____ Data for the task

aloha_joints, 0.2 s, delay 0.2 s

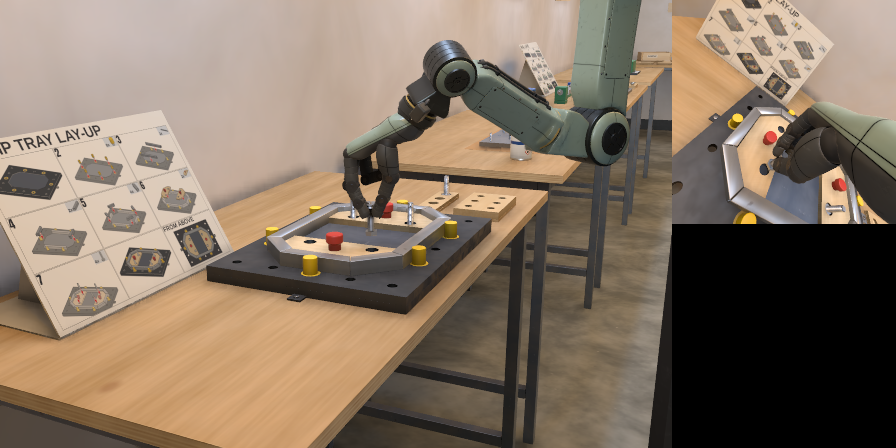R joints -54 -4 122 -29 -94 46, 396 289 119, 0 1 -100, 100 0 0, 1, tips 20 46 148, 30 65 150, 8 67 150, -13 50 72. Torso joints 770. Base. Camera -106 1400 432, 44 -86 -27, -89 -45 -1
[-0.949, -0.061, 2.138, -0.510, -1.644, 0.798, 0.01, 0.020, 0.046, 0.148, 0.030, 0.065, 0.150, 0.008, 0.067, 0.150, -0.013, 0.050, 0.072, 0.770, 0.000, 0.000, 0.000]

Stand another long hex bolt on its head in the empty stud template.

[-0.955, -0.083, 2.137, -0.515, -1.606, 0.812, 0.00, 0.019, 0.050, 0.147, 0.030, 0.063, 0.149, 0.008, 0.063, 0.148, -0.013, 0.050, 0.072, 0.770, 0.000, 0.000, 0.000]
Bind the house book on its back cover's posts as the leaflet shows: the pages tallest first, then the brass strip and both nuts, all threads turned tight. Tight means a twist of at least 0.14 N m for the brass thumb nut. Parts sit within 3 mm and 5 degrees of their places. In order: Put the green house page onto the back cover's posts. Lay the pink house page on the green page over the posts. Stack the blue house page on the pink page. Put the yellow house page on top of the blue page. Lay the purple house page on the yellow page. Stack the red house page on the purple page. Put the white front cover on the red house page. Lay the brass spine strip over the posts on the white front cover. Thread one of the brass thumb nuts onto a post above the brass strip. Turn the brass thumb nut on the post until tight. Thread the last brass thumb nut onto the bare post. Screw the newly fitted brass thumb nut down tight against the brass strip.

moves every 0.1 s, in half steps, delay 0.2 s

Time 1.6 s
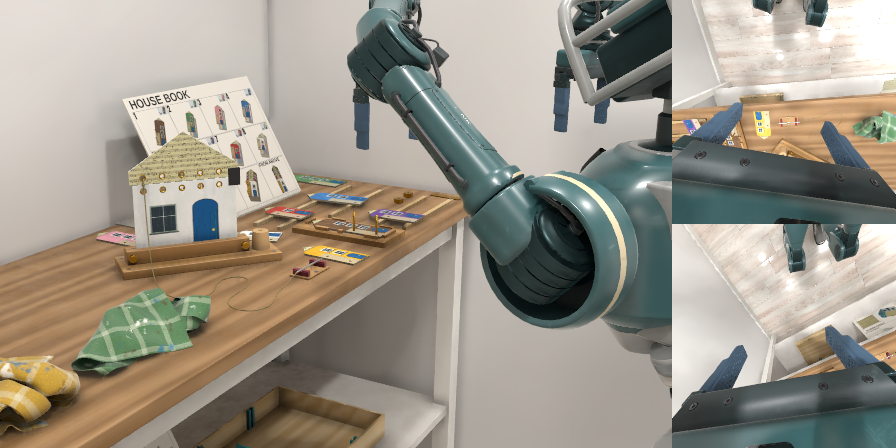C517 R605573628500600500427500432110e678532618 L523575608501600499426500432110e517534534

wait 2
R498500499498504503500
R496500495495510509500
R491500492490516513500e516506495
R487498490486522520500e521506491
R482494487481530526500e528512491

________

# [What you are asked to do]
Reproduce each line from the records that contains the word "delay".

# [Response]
aloha_joints, 0.2 s, delay 0.2 s
moves every 0.1 s, in half steps, delay 0.2 s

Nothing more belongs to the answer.